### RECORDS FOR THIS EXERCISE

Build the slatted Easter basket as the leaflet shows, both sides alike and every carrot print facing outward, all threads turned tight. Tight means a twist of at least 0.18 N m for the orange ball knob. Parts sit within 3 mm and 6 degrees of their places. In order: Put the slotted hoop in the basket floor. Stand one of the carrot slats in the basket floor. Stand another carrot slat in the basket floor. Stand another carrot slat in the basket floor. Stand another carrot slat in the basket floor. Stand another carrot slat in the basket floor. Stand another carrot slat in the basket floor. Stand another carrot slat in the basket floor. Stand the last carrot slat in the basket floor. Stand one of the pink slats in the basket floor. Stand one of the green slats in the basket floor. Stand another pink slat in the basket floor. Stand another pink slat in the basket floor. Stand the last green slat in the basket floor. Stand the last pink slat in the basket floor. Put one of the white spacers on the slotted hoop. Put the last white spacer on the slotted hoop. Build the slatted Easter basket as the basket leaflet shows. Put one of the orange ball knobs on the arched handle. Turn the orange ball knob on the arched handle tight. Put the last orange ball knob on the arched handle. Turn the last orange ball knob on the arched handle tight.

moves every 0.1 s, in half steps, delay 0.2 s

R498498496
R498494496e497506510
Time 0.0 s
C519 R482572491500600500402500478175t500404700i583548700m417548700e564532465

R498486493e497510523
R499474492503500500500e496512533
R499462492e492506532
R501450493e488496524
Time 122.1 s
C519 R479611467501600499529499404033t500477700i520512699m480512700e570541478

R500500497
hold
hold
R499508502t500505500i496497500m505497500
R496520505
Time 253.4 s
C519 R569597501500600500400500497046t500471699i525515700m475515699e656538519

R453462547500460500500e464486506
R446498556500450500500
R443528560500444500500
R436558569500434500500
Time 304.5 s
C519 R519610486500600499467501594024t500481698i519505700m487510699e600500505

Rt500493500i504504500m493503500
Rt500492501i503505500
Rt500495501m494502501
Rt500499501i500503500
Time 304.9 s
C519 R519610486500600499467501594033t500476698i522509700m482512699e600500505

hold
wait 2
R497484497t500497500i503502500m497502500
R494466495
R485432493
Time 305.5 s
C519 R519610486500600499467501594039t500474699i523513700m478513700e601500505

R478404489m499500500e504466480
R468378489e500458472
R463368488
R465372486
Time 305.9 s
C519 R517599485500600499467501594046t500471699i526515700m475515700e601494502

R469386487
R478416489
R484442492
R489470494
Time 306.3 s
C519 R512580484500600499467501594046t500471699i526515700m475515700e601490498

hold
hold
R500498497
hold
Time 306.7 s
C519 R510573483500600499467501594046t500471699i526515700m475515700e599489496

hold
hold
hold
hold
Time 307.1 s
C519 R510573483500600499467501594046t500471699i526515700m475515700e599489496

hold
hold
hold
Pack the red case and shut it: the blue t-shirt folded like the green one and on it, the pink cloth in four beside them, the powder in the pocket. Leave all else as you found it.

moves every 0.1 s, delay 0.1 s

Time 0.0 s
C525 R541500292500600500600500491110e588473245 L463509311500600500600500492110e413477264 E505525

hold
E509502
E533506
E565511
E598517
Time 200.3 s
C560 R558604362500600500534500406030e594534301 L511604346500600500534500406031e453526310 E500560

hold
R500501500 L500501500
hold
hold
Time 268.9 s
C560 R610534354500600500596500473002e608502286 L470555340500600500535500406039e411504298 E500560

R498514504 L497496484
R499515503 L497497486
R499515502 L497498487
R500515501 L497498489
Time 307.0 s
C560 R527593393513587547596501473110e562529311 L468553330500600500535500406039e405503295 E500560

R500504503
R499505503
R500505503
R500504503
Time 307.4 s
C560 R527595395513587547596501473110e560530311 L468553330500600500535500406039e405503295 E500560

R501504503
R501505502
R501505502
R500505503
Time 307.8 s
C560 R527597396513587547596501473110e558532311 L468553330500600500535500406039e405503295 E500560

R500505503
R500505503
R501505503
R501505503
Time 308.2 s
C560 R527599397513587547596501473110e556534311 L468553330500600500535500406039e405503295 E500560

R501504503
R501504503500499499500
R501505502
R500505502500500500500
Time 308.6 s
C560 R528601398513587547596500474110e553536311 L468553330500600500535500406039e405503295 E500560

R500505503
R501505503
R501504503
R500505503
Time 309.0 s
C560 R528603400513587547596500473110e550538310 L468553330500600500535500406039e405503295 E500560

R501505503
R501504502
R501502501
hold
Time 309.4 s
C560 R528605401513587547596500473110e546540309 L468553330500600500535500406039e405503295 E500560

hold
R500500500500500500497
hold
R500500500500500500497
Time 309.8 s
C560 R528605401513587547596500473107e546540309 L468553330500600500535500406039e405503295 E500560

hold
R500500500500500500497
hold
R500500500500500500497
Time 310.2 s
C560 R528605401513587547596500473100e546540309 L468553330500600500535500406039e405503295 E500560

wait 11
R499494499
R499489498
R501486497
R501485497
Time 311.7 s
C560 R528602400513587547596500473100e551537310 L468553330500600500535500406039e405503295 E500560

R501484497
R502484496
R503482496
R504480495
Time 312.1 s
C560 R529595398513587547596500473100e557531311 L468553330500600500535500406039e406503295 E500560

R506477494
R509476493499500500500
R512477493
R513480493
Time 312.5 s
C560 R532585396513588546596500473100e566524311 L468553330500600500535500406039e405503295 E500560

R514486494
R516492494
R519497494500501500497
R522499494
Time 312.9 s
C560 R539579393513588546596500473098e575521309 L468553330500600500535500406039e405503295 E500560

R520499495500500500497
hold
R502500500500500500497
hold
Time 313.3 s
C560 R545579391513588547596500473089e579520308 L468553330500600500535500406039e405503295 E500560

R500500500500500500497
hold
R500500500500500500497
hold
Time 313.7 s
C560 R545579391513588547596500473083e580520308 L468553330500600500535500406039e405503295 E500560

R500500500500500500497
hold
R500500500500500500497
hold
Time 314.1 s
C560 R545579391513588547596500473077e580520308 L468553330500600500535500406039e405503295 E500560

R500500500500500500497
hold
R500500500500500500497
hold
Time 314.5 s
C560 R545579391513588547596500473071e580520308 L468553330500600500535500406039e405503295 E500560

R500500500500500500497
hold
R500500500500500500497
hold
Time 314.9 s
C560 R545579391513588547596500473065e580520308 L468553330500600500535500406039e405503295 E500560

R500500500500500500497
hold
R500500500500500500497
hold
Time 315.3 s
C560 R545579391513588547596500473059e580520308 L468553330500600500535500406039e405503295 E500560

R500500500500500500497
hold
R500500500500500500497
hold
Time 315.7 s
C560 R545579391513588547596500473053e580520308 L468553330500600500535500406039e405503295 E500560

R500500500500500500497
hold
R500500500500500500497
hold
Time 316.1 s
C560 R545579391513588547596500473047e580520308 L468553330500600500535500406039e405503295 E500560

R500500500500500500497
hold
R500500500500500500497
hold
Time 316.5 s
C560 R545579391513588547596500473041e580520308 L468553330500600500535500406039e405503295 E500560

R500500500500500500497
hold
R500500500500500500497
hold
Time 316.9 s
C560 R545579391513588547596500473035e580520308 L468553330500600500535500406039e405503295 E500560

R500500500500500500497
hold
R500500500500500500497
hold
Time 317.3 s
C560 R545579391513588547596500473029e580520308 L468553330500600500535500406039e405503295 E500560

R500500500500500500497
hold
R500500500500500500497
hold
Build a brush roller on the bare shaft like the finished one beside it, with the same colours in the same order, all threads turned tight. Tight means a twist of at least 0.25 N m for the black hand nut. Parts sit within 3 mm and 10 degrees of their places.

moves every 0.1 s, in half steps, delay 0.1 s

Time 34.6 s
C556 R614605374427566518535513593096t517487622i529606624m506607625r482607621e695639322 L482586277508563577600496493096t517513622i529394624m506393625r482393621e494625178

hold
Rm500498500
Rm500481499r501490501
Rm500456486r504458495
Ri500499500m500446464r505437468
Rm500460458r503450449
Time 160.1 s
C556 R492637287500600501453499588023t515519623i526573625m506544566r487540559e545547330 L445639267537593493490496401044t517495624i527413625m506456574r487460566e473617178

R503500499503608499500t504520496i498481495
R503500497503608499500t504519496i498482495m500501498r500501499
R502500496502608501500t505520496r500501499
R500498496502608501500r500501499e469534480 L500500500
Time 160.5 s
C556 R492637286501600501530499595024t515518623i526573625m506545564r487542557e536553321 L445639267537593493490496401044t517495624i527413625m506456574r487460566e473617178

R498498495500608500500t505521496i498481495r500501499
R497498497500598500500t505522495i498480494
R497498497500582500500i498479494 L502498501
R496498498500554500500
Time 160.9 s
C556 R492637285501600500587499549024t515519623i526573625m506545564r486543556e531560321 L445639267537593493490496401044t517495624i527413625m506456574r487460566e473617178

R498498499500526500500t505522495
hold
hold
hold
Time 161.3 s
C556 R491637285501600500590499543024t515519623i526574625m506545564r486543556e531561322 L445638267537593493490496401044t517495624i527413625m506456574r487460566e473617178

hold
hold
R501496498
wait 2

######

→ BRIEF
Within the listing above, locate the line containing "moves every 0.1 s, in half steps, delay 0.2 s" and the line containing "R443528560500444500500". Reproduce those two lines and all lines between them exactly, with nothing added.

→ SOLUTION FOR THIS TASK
moves every 0.1 s, in half steps, delay 0.2 s

R498498496
R498494496e497506510
Time 0.0 s
C519 R482572491500600500402500478175t500404700i583548700m417548700e564532465

R498486493e497510523
R499474492503500500500e496512533
R499462492e492506532
R501450493e488496524
Time 122.1 s
C519 R479611467501600499529499404033t500477700i520512699m480512700e570541478

R500500497
hold
hold
R499508502t500505500i496497500m505497500
R496520505
Time 253.4 s
C519 R569597501500600500400500497046t500471699i525515700m475515699e656538519

R453462547500460500500e464486506
R446498556500450500500
R443528560500444500500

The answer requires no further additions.